Tipos de precios




El término precio deriva del latín pretĭum y, según la Real Academia Española (RAE), se lo entiende tanto como el valor pecuniario en que se estima algo así como también como el esfuerzo, pérdida o sufrimiento que debe soportarse para conseguir algo.

Si bien no todos los precios suponen el abono de dinero, por lo general se miden con las unidades monetarias que rigen en el país donde se los estipula.

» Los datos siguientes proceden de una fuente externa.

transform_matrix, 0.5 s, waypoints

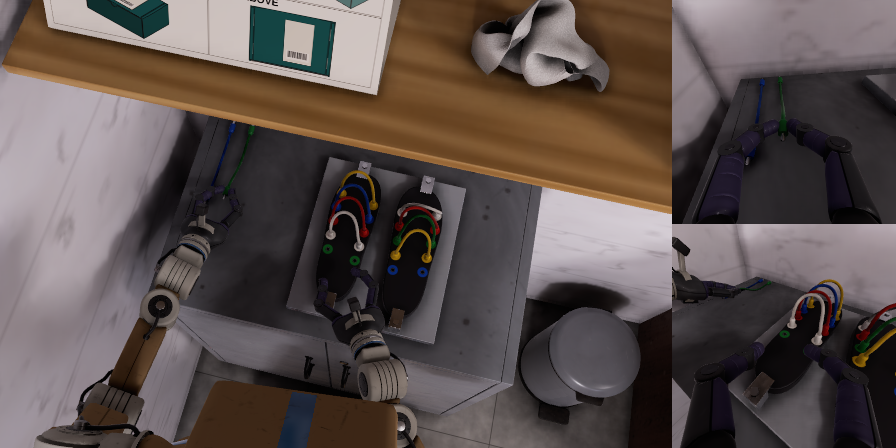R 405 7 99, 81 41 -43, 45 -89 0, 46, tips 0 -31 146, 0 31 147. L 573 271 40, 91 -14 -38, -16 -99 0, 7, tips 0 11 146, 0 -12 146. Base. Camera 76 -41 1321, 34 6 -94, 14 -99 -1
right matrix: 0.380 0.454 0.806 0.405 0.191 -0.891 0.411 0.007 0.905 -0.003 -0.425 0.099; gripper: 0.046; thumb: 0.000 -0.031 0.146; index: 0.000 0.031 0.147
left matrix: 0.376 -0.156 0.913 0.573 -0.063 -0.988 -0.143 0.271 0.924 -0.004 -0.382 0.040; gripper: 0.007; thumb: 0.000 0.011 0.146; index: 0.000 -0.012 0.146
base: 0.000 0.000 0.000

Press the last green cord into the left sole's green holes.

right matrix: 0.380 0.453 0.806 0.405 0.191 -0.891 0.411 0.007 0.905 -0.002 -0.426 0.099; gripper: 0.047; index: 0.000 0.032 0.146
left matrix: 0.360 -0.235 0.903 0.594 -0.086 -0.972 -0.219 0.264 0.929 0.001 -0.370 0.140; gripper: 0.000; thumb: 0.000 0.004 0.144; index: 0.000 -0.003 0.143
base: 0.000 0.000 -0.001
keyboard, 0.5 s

Además, de acuerdo a las características que presente el monto fijado y la finalidad que persiga el hecho de ponerle precio a algo, se puede hacer referencia a distintas categorías relacionadas a la formación de precios.

Está, por ejemplo, el precio de afección (el cual supone la elevación del precio ordinario por el afecto o naturaleza especial que pueda tener un objeto que su dueño pone a la venta) y el precio de eficiencia (aquel que corresponde al precio específico con que una sociedad valora a un determinado producto pero teniendo en cuenta los beneficios netos indirectos), aunque las opciones no se limitan a las mencionadas.

Según los expertos en cuestiones comerciales y económicas, hay además precios de lanzamiento (valor bajo en relación al precio de mercado que se le pone a un producto cuando se lo presenta e intenta posicionarlo frente a los consumidores), precio de mercado, precio natural, precio público, precio recomendado de venta al público, precio sombra, precios constantes, precios corrientes y precios de transferencia, por citar otras formas de medir el valor de un bien y/o servicio.